In 2011, a large group of researchers published the results of a genome-wide analysis of 549,692 single nucleotide polymorphisms (SNPs) involving 3511 unrelated adults. (An SNP represents a difference in a single DNA building block, called a nucleotide.) They reported:
Our results unequivocally confirm that a substantial proportion of individual differences in human intelligence is due to genetic variation, and are consistent with many genes of small effects underlying the additive genetic influences on intelligence.
This research estimated the heritability of IQ to be about 0.5, confirming the results of the studies involving twins. Its conclusion that general intelligence is polygenic, i.e., it derives from a combination of many genes supports the concept of intelligence as a multi-faceted characteristic.
This means that there are not a “handful” of genes responsible for intelligence, but rather thousands of SNPs that in combination contribute to brain function and development. Since each of these SNPs contributes a minuscule amount to cognitive function, it is difficult to isolate the contribution of each SNP by linking each to performance on intelligence tests.

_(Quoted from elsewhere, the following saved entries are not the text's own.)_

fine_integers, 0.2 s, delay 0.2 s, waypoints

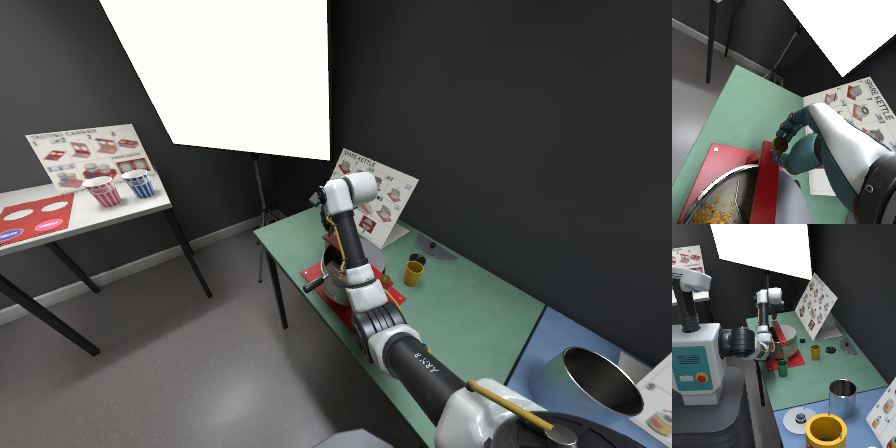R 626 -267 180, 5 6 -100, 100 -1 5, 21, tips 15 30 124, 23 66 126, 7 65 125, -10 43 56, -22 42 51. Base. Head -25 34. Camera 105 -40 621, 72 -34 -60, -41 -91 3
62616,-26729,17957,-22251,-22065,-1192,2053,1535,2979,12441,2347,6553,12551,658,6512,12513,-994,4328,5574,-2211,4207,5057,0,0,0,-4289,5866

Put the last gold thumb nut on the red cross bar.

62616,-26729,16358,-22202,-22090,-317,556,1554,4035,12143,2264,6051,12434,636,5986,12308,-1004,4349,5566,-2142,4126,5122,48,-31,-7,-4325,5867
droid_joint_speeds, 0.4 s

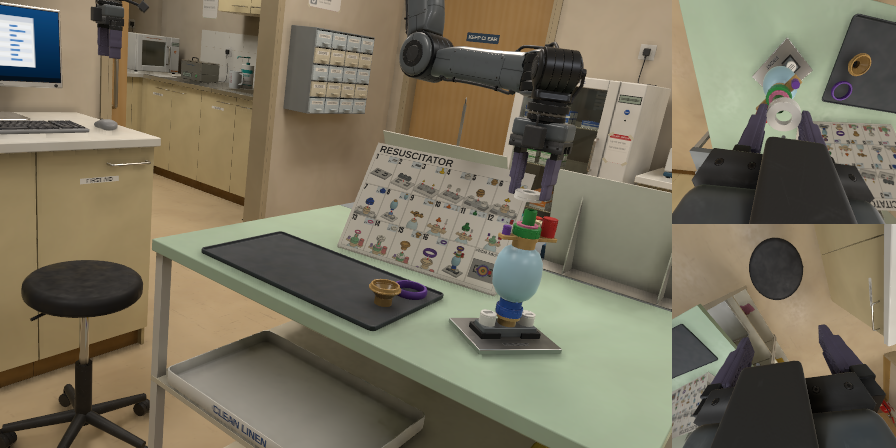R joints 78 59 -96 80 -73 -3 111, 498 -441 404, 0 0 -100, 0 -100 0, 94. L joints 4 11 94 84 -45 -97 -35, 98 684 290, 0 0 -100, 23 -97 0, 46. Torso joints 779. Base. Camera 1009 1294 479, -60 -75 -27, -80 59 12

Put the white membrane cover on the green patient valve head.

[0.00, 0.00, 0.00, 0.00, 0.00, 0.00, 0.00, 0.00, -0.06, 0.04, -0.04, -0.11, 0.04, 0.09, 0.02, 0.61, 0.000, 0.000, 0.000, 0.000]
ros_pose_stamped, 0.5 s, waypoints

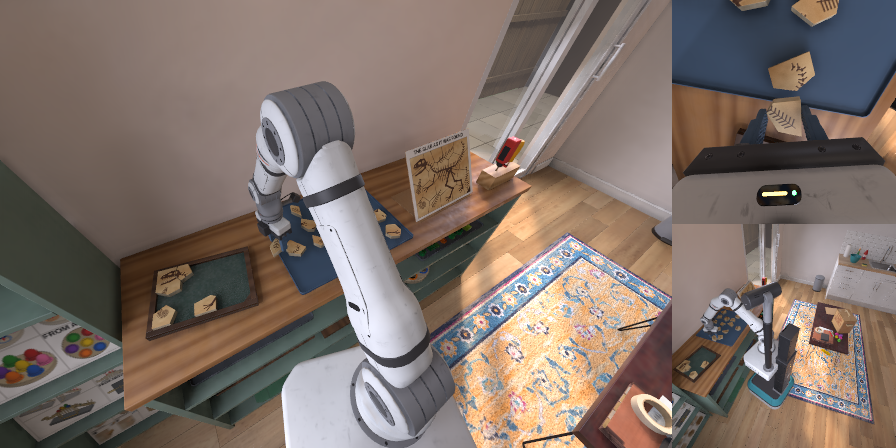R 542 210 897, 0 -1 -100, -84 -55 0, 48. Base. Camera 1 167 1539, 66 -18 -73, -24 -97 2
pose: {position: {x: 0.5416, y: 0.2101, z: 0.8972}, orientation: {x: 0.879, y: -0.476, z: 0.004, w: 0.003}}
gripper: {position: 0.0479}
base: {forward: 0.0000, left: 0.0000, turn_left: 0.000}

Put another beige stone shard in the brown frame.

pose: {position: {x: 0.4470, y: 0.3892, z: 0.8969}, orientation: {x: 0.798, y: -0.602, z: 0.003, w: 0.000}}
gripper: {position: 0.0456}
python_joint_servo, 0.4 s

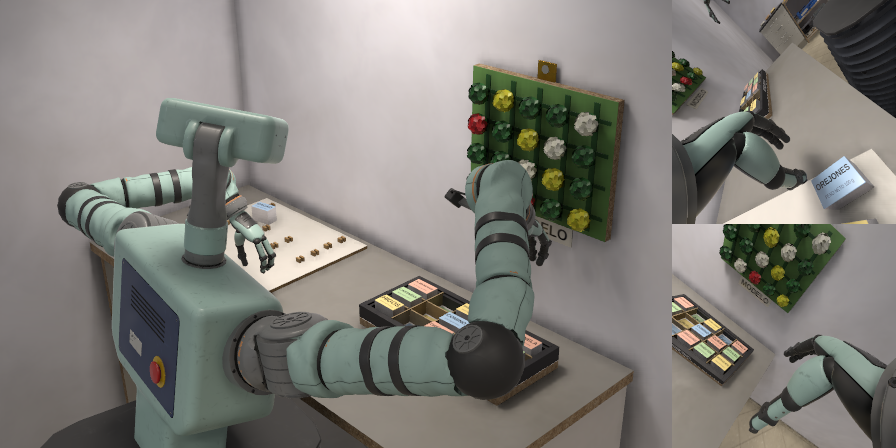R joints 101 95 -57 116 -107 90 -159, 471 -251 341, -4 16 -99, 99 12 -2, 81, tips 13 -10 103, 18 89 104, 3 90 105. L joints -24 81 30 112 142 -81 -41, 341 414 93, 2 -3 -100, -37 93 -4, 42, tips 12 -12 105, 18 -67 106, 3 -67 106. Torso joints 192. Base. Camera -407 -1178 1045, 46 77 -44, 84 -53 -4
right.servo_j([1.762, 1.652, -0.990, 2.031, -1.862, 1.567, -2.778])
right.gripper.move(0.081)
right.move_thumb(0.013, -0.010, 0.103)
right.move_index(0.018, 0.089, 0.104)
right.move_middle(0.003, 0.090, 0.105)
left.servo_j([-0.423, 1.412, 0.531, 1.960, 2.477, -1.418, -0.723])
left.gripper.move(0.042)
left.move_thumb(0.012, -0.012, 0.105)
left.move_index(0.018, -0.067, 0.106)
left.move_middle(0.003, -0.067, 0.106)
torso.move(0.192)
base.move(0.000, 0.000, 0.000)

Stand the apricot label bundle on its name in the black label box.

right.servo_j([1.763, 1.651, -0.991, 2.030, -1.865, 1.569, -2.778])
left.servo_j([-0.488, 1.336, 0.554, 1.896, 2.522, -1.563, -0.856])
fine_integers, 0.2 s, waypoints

Control experiments matching a specific SNP to cognitive function requires huge samples of people to whom tests are administered followed by complex statistical techniques to draw reliable inferences. However, this analysis is further complicated by the fact that gene expression can be significantly affected by environmental influences, meaning that two people with similar genetic constitution, may score differently on intelligence tests on account of epigenetic factors.
One method of isolating the effects of particular genes is a process known as CRISPR that searches for a particular sequence of DNA and then performs a kind of “gene splicing” that removes one gene and replaces it with another. By comparing the “before” and “after” effects of the splicing, it is possible to analyze the function of a particular gene. For example, CCR5, a gene that contributes to immune function, when edited in animal models, reveals changes in brain plasticity.
The process of connecting genes with their function is further complicated by the fact that some genes that affect intelligence may only display effects during the developmental phase of intelligence and would have no effect if gene splicing were applied to an adult. It seems that determining the genes that contribute to specific facets of intelligence is even more difficult than determining intelligence itself.